EarthCaches are there for us to learn and see, but many of them are off the beaten track, where not all can get to, this is an attempt to try and meet the need of others who are not as able as others.
This EarthCache takes you to Bloomsbury Gardens..
So what do the co-ordinates take you to? Well look down at the paving slabs. Oh, I hear you sighing, but many may not be able to physically get up to where this stone comes from, and remember caching is there for all of us. No doubt you will have already walked through London, where the majority of the pavements are now man made, either concrete or some other form, but what you have here are original paving stones. These are known as Haslingden Flags. Haslingden is up the Irwell valley in Rossendale, Lancashire which used to be the centre for quarrying of this type of rock, indeed did you know that you are walking on the same material that they have in Trafalgar Square? So lets get down to the geology.
What is Haslingden Flag?
Flagstone is a type of sedimentary rock, relatively easy to split or quarry in slabs, and hence ideal for paving. It is also used for making fences and roofing. There are Upper and Lower Haslingden Flagstones and the name is given to layers of the stone that appear throughout the area (not only in Haslingden) although the most spectacular examples are in the Rossendale valley. It was quarried and mined in Rossendale.
When was it laid down?
The rocks that lie underneath the valleys and hills of Rossendale were formed millions of years ago at a time when the whole of what is now the North of England was covered by huge river deltas and lagoons. Sediments, mainly sands, silts and muds, were eroded from hills in an area that now includes Scandinavia and Greenland and were swept into vast river deltas and lagoons in a central basin in a position now occupied by the Pennines. The sediment settled to the bottom as the water slowed down in the deltas and lagoons. The nearest equivalent sediments of today are forming in huge river deltas such as the Mississippi delta. This sediment built up until it was hundreds of metres thick and was gradually compacted and cemented into the “sedimentary” rocks we know today. To geologists they form part of the Millstone Grit series. The overall thickness of sediments indicate infilling of a tremendous basin, yet features in the rocks, such as ripples like those on a beach, show shallow water conditions, so sediment infill must have kept pace with large-scale subsidence.
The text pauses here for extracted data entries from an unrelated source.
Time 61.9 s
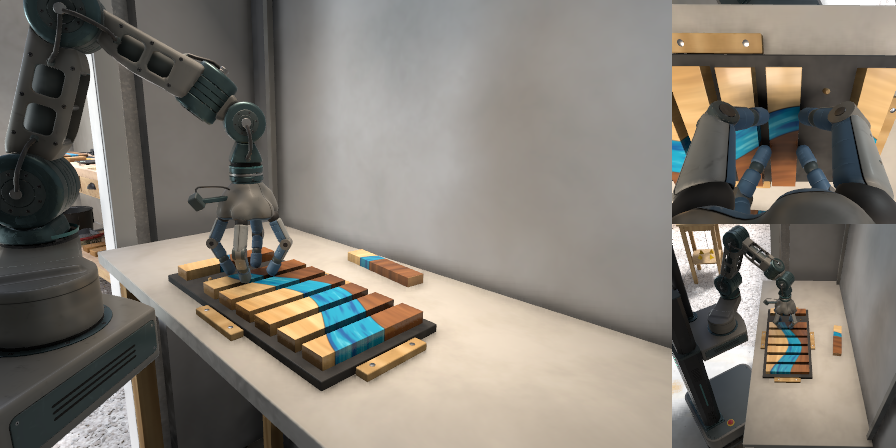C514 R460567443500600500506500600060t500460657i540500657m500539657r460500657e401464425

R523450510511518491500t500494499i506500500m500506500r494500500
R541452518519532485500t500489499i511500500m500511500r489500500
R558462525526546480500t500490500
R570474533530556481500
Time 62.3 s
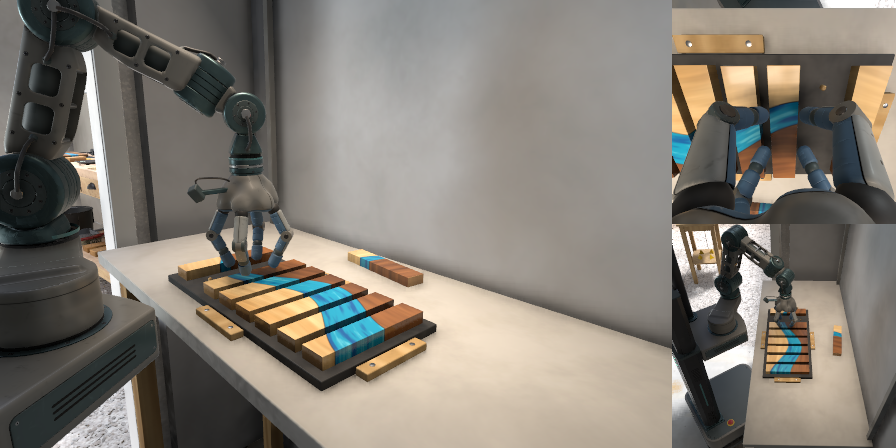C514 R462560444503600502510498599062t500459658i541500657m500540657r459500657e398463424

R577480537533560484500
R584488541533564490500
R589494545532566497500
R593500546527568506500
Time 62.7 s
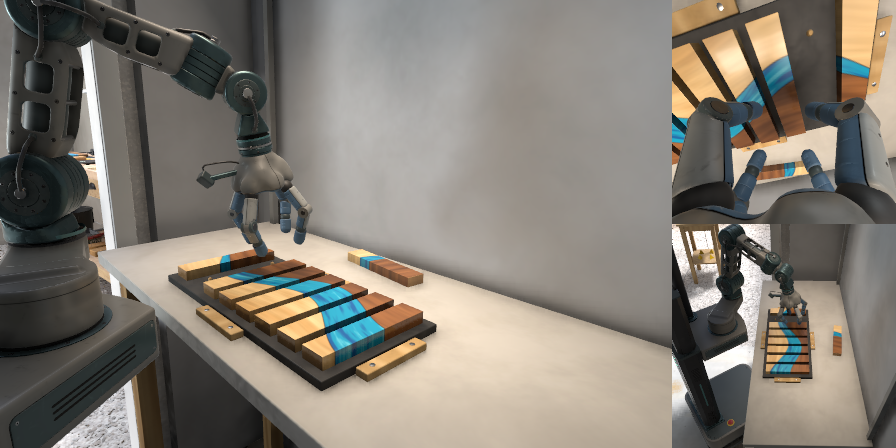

Whilst the general process that gave rise to sedimentary rocks was the same over the whole of the Pennines, conditions would vary from place to place giving rise to local variations in the type and sequence of rocks. Peculiar conditions in what was to become Rossendale gave rise to deep beds of hard sandstones, known geologically as Haslingden Flag. This stone has a hardness and silica content equivalent to granite and was the principal reason for the growth of quarrying in Rossendale. Haslingden Flag is of particular interest to geologists. Detailed geological mapping shows the shapes of the Millstone Grit deltas. The two most common types are found throughout the Pennines, but a third type is recognised only in the Haslingden Flags in Rossendale. This is an elongate delta: the nearest modern equivalent is the Mississippi / Everglades ‘Birds Foot’ type delta.
Why is this area special?
Now, I want you to look at each of the paving slabs, some of them are smooth, some are not, one has ripple marks Not like raspberry ripple ice cream, but like you find on a beach. When you have found this paving slab (it is a bit cracked), you are standing near or on an ancient marine bedform. Wow, marks from the Carboniferous area 
.
Ripple Marks
Ripple marks are sedimentary structures, and indicate agitation by water (current or waves) or wind. This being geology there are different types of ripples.
Straight ripples generate cross-laminae that all dip in the same direction, and lay in the same plane. These forms of ripples are constructed by unidirectional flow of the current.
Sinuous ripples generate cross-laminae that are curvy. They show a pattern of curving up and down as shown in picture. Sinuous ripples produce trough cross lamination. All laminae formed under this type of ripple dip at an angle to the flow as well as downstream. These are also formed by unidirectional flow of current.
Catenary ripples generate cross-laminae that are curvy but have a unidirectional swoop. They show a pattern similar to what a repeated "W" would look like. Like the sinuous ripples, this form of ripple is created by unidirectional flow with the dip at an angle to the flow as well as downstream.
Linguoid ripples have lee slope surfaces that are curved generating a laminae similar to caternary and sinuous ripples. Linguoid ripples generate an angle to the flow as well as downstream. Linguoid ripples have a random shape rather than a "W" shape, as described in the catenary description.
This being an earthcache, in order to log it, I ask that you answer some questions. Please send them to me, and do not include them in your log. You can send them to me by using the message facility or email, both of which can be found by looking at my profile.
1. Generally what colour is the Haslingden flag?
2. Find the ripple marked stone, what type are the ripples?
3. Look around the area of the earthcache, can you see any other type of ripple formation, if so what type?
4. Why was Haslingden flag used here?